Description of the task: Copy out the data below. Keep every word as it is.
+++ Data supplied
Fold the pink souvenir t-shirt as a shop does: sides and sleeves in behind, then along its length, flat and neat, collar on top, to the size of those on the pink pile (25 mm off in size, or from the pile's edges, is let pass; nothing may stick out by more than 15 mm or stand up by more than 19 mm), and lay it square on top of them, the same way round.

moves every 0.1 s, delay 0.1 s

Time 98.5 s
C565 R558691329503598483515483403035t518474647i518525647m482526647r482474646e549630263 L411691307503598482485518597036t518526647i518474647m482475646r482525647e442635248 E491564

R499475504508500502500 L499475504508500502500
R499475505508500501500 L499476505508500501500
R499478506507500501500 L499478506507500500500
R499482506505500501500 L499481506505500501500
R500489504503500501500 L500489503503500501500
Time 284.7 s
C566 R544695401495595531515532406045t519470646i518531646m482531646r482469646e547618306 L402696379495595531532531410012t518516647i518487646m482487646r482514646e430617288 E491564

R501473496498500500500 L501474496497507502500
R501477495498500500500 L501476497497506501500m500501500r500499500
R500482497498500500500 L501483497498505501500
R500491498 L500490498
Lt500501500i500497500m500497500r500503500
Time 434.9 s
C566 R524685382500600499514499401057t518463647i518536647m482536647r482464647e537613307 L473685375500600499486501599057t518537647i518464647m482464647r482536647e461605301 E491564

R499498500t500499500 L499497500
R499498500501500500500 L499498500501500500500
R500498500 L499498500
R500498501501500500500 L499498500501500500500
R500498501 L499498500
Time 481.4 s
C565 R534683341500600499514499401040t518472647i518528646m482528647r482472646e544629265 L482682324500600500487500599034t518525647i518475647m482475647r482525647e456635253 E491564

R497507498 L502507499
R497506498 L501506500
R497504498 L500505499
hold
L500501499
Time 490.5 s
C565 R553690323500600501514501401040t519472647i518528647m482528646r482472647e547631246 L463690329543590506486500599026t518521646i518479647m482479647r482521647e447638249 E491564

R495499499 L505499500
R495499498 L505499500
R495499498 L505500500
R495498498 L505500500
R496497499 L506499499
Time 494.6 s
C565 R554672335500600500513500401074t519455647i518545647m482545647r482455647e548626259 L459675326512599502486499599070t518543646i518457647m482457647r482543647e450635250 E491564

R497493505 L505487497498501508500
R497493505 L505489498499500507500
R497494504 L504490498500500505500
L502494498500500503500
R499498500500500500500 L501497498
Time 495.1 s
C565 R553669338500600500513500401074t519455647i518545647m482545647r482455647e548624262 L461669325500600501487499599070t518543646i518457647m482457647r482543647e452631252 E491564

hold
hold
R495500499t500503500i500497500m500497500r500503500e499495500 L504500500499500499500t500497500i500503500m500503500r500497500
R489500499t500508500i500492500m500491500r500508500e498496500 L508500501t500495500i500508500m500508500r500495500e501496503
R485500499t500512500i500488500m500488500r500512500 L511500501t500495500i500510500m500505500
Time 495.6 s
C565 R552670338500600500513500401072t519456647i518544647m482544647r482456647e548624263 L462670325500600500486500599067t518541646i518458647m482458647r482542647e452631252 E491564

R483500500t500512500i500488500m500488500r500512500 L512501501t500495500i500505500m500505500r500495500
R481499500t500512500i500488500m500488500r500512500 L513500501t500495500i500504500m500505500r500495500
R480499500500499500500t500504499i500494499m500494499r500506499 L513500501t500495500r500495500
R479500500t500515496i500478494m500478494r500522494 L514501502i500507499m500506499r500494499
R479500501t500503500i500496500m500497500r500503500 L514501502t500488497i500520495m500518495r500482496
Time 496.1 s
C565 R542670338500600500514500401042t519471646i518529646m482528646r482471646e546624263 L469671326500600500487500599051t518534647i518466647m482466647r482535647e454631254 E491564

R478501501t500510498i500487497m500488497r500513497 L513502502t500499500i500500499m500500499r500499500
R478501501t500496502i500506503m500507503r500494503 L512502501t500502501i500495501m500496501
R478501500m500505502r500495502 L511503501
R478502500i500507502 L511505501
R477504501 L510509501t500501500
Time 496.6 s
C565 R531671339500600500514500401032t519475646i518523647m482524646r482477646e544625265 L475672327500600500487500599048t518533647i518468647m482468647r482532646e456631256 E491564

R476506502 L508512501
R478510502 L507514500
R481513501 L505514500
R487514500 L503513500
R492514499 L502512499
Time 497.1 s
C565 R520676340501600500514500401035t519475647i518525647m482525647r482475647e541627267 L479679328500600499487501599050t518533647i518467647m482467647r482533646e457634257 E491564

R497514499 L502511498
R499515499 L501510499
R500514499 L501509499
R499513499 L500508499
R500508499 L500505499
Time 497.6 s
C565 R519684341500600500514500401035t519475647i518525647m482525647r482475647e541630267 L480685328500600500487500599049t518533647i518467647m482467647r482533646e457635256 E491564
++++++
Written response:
Fold the pink souvenir t-shirt as a shop does: sides and sleeves in behind, then along its length, flat and neat, collar on top, to the size of those on the pink pile (25 mm off in size, or from the pile's edges, is let pass; nothing may stick out by more than 15 mm or stand up by more than 19 mm), and lay it square on top of them, the same way round.

moves every 0.1 s, delay 0.1 s

Time 98.5 s
C565 R558691329503598483515483403035t518474647i518525647m482526647r482474646e549630263 L411691307503598482485518597036t518526647i518474647m482475646r482525647e442635248 E491564

R499475504508500502500 L499475504508500502500
R499475505508500501500 L499476505508500501500
R499478506507500501500 L499478506507500500500
R499482506505500501500 L499481506505500501500
R500489504503500501500 L500489503503500501500
Time 284.7 s
C566 R544695401495595531515532406045t519470646i518531646m482531646r482469646e547618306 L402696379495595531532531410012t518516647i518487646m482487646r482514646e430617288 E491564

R501473496498500500500 L501474496497507502500
R501477495498500500500 L501476497497506501500m500501500r500499500
R500482497498500500500 L501483497498505501500
R500491498 L500490498
Lt500501500i500497500m500497500r500503500
Time 434.9 s
C566 R524685382500600499514499401057t518463647i518536647m482536647r482464647e537613307 L473685375500600499486501599057t518537647i518464647m482464647r482536647e461605301 E491564

R499498500t500499500 L499497500
R499498500501500500500 L499498500501500500500
R500498500 L499498500
R500498501501500500500 L499498500501500500500
R500498501 L499498500
Time 481.4 s
C565 R534683341500600499514499401040t518472647i518528646m482528647r482472646e544629265 L482682324500600500487500599034t518525647i518475647m482475647r482525647e456635253 E491564

R497507498 L502507499
R497506498 L501506500
R497504498 L500505499
hold
L500501499
Time 490.5 s
C565 R553690323500600501514501401040t519472647i518528647m482528646r482472647e547631246 L463690329543590506486500599026t518521646i518479647m482479647r482521647e447638249 E491564

R495499499 L505499500
R495499498 L505499500
R495499498 L505500500
R495498498 L505500500
R496497499 L506499499
Time 494.6 s
C565 R554672335500600500513500401074t519455647i518545647m482545647r482455647e548626259 L459675326512599502486499599070t518543646i518457647m482457647r482543647e450635250 E491564

R497493505 L505487497498501508500
R497493505 L505489498499500507500
R497494504 L504490498500500505500
L502494498500500503500
R499498500500500500500 L501497498
Time 495.1 s
C565 R553669338500600500513500401074t519455647i518545647m482545647r482455647e548624262 L461669325500600501487499599070t518543646i518457647m482457647r482543647e452631252 E491564

hold
hold
R495500499t500503500i500497500m500497500r500503500e499495500 L504500500499500499500t500497500i500503500m500503500r500497500
R489500499t500508500i500492500m500491500r500508500e498496500 L508500501t500495500i500508500m500508500r500495500e501496503
R485500499t500512500i500488500m500488500r500512500 L511500501t500495500i500510500m500505500
Time 495.6 s
C565 R552670338500600500513500401072t519456647i518544647m482544647r482456647e548624263 L462670325500600500486500599067t518541646i518458647m482458647r482542647e452631252 E491564

R483500500t500512500i500488500m500488500r500512500 L512501501t500495500i500505500m500505500r500495500
R481499500t500512500i500488500m500488500r500512500 L513500501t500495500i500504500m500505500r500495500
R480499500500499500500t500504499i500494499m500494499r500506499 L513500501t500495500r500495500
R479500500t500515496i500478494m500478494r500522494 L514501502i500507499m500506499r500494499
R479500501t500503500i500496500m500497500r500503500 L514501502t500488497i500520495m500518495r500482496
Time 496.1 s
C565 R542670338500600500514500401042t519471646i518529646m482528646r482471646e546624263 L469671326500600500487500599051t518534647i518466647m482466647r482535647e454631254 E491564

R478501501t500510498i500487497m500488497r500513497 L513502502t500499500i500500499m500500499r500499500
R478501501t500496502i500506503m500507503r500494503 L512502501t500502501i500495501m500496501
R478501500m500505502r500495502 L511503501
R478502500i500507502 L511505501
R477504501 L510509501t500501500
Time 496.6 s
C565 R531671339500600500514500401032t519475646i518523647m482524646r482477646e544625265 L475672327500600500487500599048t518533647i518468647m482468647r482532646e456631256 E491564

R476506502 L508512501
R478510502 L507514500
R481513501 L505514500
R487514500 L503513500
R492514499 L502512499
Time 497.1 s
C565 R520676340501600500514500401035t519475647i518525647m482525647r482475647e541627267 L479679328500600499487501599050t518533647i518467647m482467647r482533646e457634257 E491564

R497514499 L502511498
R499515499 L501510499
R500514499 L501509499
R499513499 L500508499
R500508499 L500505499
Time 497.6 s
C565 R519684341500600500514500401035t519475647i518525647m482525647r482475647e541630267 L480685328500600500487500599049t518533647i518467647m482467647r482533646e457635256 E491564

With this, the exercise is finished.